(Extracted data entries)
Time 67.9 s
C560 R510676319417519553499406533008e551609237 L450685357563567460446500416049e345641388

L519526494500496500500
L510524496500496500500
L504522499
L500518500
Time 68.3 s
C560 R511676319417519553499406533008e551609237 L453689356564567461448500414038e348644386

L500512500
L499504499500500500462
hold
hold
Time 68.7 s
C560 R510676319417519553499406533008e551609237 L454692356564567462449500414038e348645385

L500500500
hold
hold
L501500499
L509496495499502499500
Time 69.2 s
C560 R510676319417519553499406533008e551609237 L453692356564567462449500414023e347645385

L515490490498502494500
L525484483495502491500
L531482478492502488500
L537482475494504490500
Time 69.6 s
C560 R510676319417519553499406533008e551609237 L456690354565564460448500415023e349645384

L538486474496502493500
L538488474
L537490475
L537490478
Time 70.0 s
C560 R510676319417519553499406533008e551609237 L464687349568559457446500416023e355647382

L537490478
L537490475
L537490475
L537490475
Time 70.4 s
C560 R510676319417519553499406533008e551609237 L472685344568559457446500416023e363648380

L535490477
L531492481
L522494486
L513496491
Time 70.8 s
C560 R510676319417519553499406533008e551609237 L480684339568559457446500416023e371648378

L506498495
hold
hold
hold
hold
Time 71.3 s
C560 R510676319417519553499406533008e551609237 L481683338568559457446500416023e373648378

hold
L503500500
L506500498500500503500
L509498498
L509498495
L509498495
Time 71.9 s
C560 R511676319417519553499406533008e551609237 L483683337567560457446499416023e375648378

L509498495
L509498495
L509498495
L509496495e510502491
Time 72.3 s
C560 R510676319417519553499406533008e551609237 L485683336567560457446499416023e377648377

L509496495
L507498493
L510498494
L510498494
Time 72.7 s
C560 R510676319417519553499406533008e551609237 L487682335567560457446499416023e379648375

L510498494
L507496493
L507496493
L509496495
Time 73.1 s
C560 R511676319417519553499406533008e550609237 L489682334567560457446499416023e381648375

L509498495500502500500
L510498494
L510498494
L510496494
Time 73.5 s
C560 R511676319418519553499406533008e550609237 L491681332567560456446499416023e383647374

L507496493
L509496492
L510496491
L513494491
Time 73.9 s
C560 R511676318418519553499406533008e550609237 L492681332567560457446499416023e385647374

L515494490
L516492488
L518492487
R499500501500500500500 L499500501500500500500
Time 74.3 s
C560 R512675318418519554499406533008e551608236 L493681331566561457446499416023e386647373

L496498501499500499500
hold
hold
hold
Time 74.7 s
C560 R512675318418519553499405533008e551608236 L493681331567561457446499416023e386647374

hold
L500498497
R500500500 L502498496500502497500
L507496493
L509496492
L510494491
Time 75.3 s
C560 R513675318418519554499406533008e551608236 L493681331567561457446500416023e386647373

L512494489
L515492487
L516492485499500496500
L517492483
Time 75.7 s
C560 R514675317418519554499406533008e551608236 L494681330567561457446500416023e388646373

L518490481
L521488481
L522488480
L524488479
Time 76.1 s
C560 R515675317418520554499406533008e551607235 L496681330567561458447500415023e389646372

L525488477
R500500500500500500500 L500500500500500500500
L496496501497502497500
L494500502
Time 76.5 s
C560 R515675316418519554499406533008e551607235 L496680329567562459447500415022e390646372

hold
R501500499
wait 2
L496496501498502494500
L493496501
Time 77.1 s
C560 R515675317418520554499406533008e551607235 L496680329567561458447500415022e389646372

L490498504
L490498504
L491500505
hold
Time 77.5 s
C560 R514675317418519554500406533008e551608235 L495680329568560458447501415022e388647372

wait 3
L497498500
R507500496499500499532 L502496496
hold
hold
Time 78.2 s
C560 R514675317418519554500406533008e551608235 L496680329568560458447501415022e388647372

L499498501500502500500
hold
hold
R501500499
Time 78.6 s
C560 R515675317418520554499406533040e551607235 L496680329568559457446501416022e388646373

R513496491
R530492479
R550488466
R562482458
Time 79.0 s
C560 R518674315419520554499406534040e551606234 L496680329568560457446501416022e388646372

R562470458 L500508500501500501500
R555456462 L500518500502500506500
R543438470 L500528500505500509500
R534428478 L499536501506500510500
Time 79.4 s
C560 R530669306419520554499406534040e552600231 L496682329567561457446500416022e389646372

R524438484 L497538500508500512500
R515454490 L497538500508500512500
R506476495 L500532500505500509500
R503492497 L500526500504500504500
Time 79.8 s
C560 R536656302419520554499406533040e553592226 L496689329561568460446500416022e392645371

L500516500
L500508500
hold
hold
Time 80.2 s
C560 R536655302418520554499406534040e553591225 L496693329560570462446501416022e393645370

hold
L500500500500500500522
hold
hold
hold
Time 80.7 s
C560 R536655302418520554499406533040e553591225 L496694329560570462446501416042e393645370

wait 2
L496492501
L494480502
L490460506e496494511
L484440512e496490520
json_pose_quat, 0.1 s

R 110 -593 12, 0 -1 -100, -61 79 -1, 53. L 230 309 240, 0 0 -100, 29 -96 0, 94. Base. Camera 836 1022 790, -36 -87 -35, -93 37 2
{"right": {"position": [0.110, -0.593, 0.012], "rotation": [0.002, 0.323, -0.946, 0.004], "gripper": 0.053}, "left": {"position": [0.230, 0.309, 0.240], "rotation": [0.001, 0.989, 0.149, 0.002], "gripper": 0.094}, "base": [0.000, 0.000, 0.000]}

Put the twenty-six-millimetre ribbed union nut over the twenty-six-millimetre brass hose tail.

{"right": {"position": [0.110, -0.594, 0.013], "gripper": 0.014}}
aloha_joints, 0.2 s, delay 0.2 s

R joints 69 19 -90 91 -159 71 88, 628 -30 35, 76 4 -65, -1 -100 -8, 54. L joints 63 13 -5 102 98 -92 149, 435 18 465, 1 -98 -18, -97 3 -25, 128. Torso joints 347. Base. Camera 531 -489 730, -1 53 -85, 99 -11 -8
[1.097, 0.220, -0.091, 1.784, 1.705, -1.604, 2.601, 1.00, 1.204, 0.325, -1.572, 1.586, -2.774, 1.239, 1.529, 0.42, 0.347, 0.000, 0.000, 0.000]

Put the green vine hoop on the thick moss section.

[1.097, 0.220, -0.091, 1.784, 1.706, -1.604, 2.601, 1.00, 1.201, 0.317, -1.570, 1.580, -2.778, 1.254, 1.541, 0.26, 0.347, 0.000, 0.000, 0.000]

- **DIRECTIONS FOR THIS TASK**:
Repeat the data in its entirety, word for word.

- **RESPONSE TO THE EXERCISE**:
Time 67.9 s
C560 R510676319417519553499406533008e551609237 L450685357563567460446500416049e345641388

L519526494500496500500
L510524496500496500500
L504522499
L500518500
Time 68.3 s
C560 R511676319417519553499406533008e551609237 L453689356564567461448500414038e348644386

L500512500
L499504499500500500462
hold
hold
Time 68.7 s
C560 R510676319417519553499406533008e551609237 L454692356564567462449500414038e348645385

L500500500
hold
hold
L501500499
L509496495499502499500
Time 69.2 s
C560 R510676319417519553499406533008e551609237 L453692356564567462449500414023e347645385

L515490490498502494500
L525484483495502491500
L531482478492502488500
L537482475494504490500
Time 69.6 s
C560 R510676319417519553499406533008e551609237 L456690354565564460448500415023e349645384

L538486474496502493500
L538488474
L537490475
L537490478
Time 70.0 s
C560 R510676319417519553499406533008e551609237 L464687349568559457446500416023e355647382

L537490478
L537490475
L537490475
L537490475
Time 70.4 s
C560 R510676319417519553499406533008e551609237 L472685344568559457446500416023e363648380

L535490477
L531492481
L522494486
L513496491
Time 70.8 s
C560 R510676319417519553499406533008e551609237 L480684339568559457446500416023e371648378

L506498495
hold
hold
hold
hold
Time 71.3 s
C560 R510676319417519553499406533008e551609237 L481683338568559457446500416023e373648378

hold
L503500500
L506500498500500503500
L509498498
L509498495
L509498495
Time 71.9 s
C560 R511676319417519553499406533008e551609237 L483683337567560457446499416023e375648378

L509498495
L509498495
L509498495
L509496495e510502491
Time 72.3 s
C560 R510676319417519553499406533008e551609237 L485683336567560457446499416023e377648377

L509496495
L507498493
L510498494
L510498494
Time 72.7 s
C560 R510676319417519553499406533008e551609237 L487682335567560457446499416023e379648375

L510498494
L507496493
L507496493
L509496495
Time 73.1 s
C560 R511676319417519553499406533008e550609237 L489682334567560457446499416023e381648375

L509498495500502500500
L510498494
L510498494
L510496494
Time 73.5 s
C560 R511676319418519553499406533008e550609237 L491681332567560456446499416023e383647374

L507496493
L509496492
L510496491
L513494491
Time 73.9 s
C560 R511676318418519553499406533008e550609237 L492681332567560457446499416023e385647374

L515494490
L516492488
L518492487
R499500501500500500500 L499500501500500500500
Time 74.3 s
C560 R512675318418519554499406533008e551608236 L493681331566561457446499416023e386647373

L496498501499500499500
hold
hold
hold
Time 74.7 s
C560 R512675318418519553499405533008e551608236 L493681331567561457446499416023e386647374

hold
L500498497
R500500500 L502498496500502497500
L507496493
L509496492
L510494491
Time 75.3 s
C560 R513675318418519554499406533008e551608236 L493681331567561457446500416023e386647373

L512494489
L515492487
L516492485499500496500
L517492483
Time 75.7 s
C560 R514675317418519554499406533008e551608236 L494681330567561457446500416023e388646373

L518490481
L521488481
L522488480
L524488479
Time 76.1 s
C560 R515675317418520554499406533008e551607235 L496681330567561458447500415023e389646372

L525488477
R500500500500500500500 L500500500500500500500
L496496501497502497500
L494500502
Time 76.5 s
C560 R515675316418519554499406533008e551607235 L496680329567562459447500415022e390646372

hold
R501500499
wait 2
L496496501498502494500
L493496501
Time 77.1 s
C560 R515675317418520554499406533008e551607235 L496680329567561458447500415022e389646372

L490498504
L490498504
L491500505
hold
Time 77.5 s
C560 R514675317418519554500406533008e551608235 L495680329568560458447501415022e388647372

wait 3
L497498500
R507500496499500499532 L502496496
hold
hold
Time 78.2 s
C560 R514675317418519554500406533008e551608235 L496680329568560458447501415022e388647372

L499498501500502500500
hold
hold
R501500499
Time 78.6 s
C560 R515675317418520554499406533040e551607235 L496680329568559457446501416022e388646373

R513496491
R530492479
R550488466
R562482458
Time 79.0 s
C560 R518674315419520554499406534040e551606234 L496680329568560457446501416022e388646372

R562470458 L500508500501500501500
R555456462 L500518500502500506500
R543438470 L500528500505500509500
R534428478 L499536501506500510500
Time 79.4 s
C560 R530669306419520554499406534040e552600231 L496682329567561457446500416022e389646372

R524438484 L497538500508500512500
R515454490 L497538500508500512500
R506476495 L500532500505500509500
R503492497 L500526500504500504500
Time 79.8 s
C560 R536656302419520554499406533040e553592226 L496689329561568460446500416022e392645371

L500516500
L500508500
hold
hold
Time 80.2 s
C560 R536655302418520554499406534040e553591225 L496693329560570462446501416022e393645370

hold
L500500500500500500522
hold
hold
hold
Time 80.7 s
C560 R536655302418520554499406533040e553591225 L496694329560570462446501416042e393645370

wait 2
L496492501
L494480502
L490460506e496494511
L484440512e496490520
json_pose_quat, 0.1 s

R 110 -593 12, 0 -1 -100, -61 79 -1, 53. L 230 309 240, 0 0 -100, 29 -96 0, 94. Base. Camera 836 1022 790, -36 -87 -35, -93 37 2
{"right": {"position": [0.110, -0.593, 0.012], "rotation": [0.002, 0.323, -0.946, 0.004], "gripper": 0.053}, "left": {"position": [0.230, 0.309, 0.240], "rotation": [0.001, 0.989, 0.149, 0.002], "gripper": 0.094}, "base": [0.000, 0.000, 0.000]}

Put the twenty-six-millimetre ribbed union nut over the twenty-six-millimetre brass hose tail.

{"right": {"position": [0.110, -0.594, 0.013], "gripper": 0.014}}
aloha_joints, 0.2 s, delay 0.2 s

R joints 69 19 -90 91 -159 71 88, 628 -30 35, 76 4 -65, -1 -100 -8, 54. L joints 63 13 -5 102 98 -92 149, 435 18 465, 1 -98 -18, -97 3 -25, 128. Torso joints 347. Base. Camera 531 -489 730, -1 53 -85, 99 -11 -8
[1.097, 0.220, -0.091, 1.784, 1.705, -1.604, 2.601, 1.00, 1.204, 0.325, -1.572, 1.586, -2.774, 1.239, 1.529, 0.42, 0.347, 0.000, 0.000, 0.000]

Put the green vine hoop on the thick moss section.

[1.097, 0.220, -0.091, 1.784, 1.706, -1.604, 2.601, 1.00, 1.201, 0.317, -1.570, 1.580, -2.778, 1.254, 1.541, 0.26, 0.347, 0.000, 0.000, 0.000]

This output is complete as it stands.